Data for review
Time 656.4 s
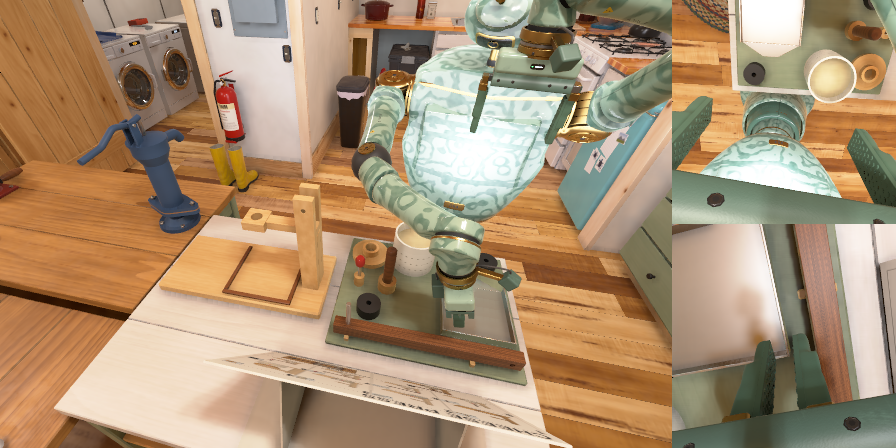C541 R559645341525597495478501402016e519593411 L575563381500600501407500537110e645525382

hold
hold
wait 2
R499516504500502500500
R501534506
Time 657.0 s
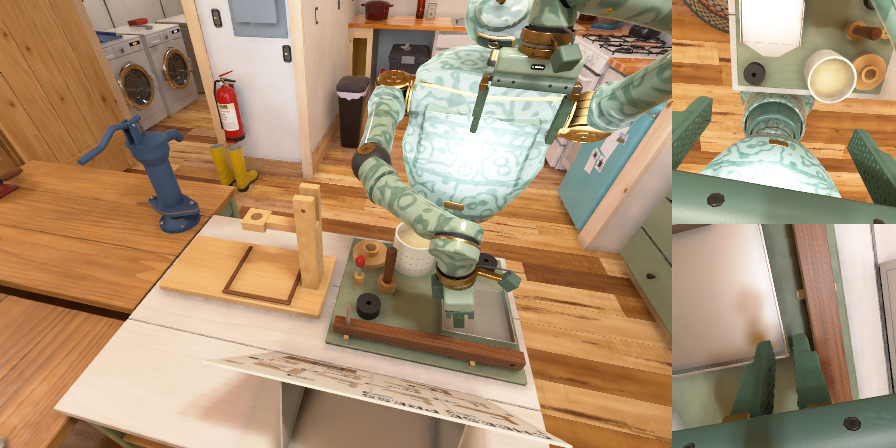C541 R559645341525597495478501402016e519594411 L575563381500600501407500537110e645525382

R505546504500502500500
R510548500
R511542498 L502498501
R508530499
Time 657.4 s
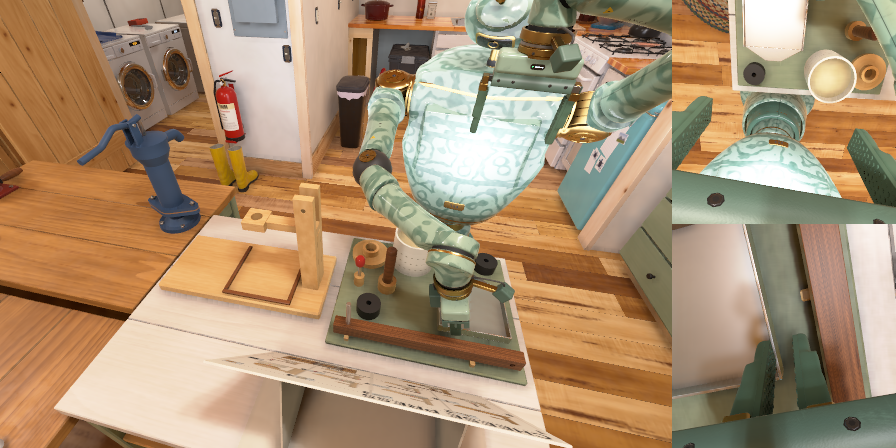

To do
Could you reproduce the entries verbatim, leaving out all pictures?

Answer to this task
Time 656.4 s
C541 R559645341525597495478501402016e519593411 L575563381500600501407500537110e645525382

hold
hold
wait 2
R499516504500502500500
R501534506
Time 657.0 s
C541 R559645341525597495478501402016e519594411 L575563381500600501407500537110e645525382

R505546504500502500500
R510548500
R511542498 L502498501
R508530499
Time 657.4 s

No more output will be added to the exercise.